On the counter beside the rack was a plastic tub full of guinea pig corpses, pink and raw where they’d been skinned but not yet cooked. Piled beside the tub were twenty or so more dead animals, these still with their fur, half of them looking like they were simply sleeping there. A large plastic bin stood on the other side of the rack, a plastic liner in it and a rank smell rising up as Dace approached. He leaned over and gagged as the sight of animal guts half filling the bin.
“What the fuck?” he whispered. They bred the things to cook and then dry them out? Did they live on nothing but guinea pig meat and jerky? Maybe a few of the vegies they didn’t feed to the animals first? If the number they kept in their garden didn’t seal the eccentric label, this sight certainly did. He thought they had a crazy passion for pets, but this? Dace swallowed, desperate to be out of the place as quickly as possible.
“Okay,” he said under his breath, barely louder than an exhalation. He got right to work, checked every cupboard, drawer and vessel he could find, even looked in the oven and fridge. In the fridge he found some butter and milk, but more disturbing were dozens of small bottles of dark, purplish liquid. Each only about 50ml, every one had a label with a number, dates from the next day onwards. Future doses of something? Did one or other of the old couple need this medicine? There had to be fifty doses crammed onto the top shelf, maybe more.

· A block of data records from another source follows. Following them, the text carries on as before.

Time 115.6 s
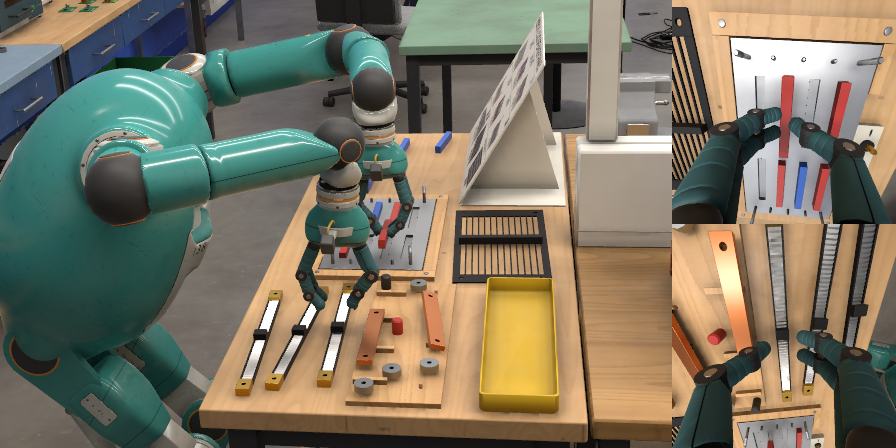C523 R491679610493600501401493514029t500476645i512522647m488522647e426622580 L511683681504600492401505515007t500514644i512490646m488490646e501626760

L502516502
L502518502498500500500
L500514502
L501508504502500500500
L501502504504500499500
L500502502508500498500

On the lower shelves were plastic tubs, some containing young octopuses of a strange colour, with purple and yellow markings. He’d never seen any quite like them before. Other tubs contained muddy-coloured, feathery fronds. They appeared fleshy. Dace stared, trying to remember where he’d seen such things before. Then it came to him. The bit of the local Gulpepper Bug people said was poisonous. You had to make sure to remove them before cooking the Bug, but Dace would never know. He’d never eat one. The thought of them always gave him the creeps, but some locals loved them. He shook his head and closed the fridge. It wasn’t money, so it didn’t matter.

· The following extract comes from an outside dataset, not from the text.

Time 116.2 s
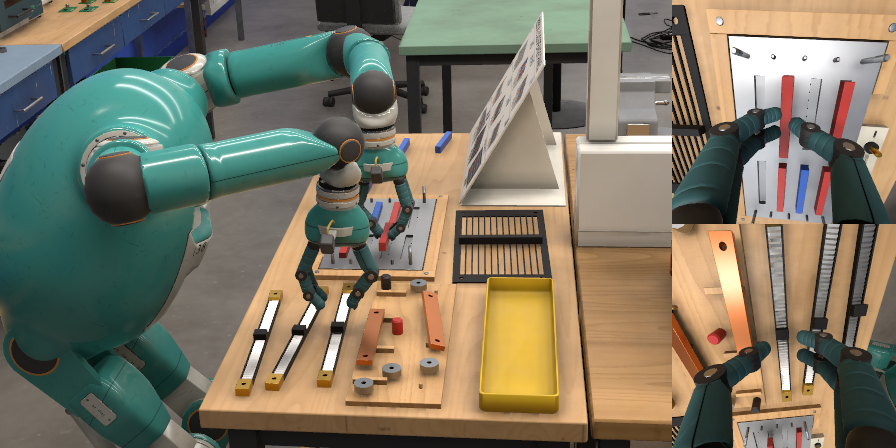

He was tempted to fish around under the rodent guts in the bin, but surely that wasn’t necessary. It took a good ten minutes, but he exhausted every possibility and hadn’t found a cent. Not really a surprise, he supposed. Time to move on.
One door led from the kitchen and he approached it cautiously, shining his Maglight ahead. The beam illuminated a room with polished wooden floorboards, a threadbare rug under a coffee table, a TV on a wooden cabinet beside a bookshelf crammed with paperbacks. A window with the curtains closed, a kind of roll-top dresser beside it. That was promising, the kind of place people might stash their money. A long, tatty sofa, black plastic faux-leather back and arms with rough textured orange seat cushions. Dace stepped into the room and shone his light around further. An armchair that matched the sofa, a plate on the wide plastic arm, piled with tiny bones, sucked clean. An old woman sat in the armchair in the dark, staring at him, the whites of her eyes huge in fear.
Dace sucked in a shocked breath as the woman’s mouth fell open, a toothless, wet O in the saggy, wrinkled skin of her emaciated face. Even covered by a blanket, feet raised on a leather ottoman, she was clearly skeletally thin, grey hair in wispy tufts on her pale, patchy head.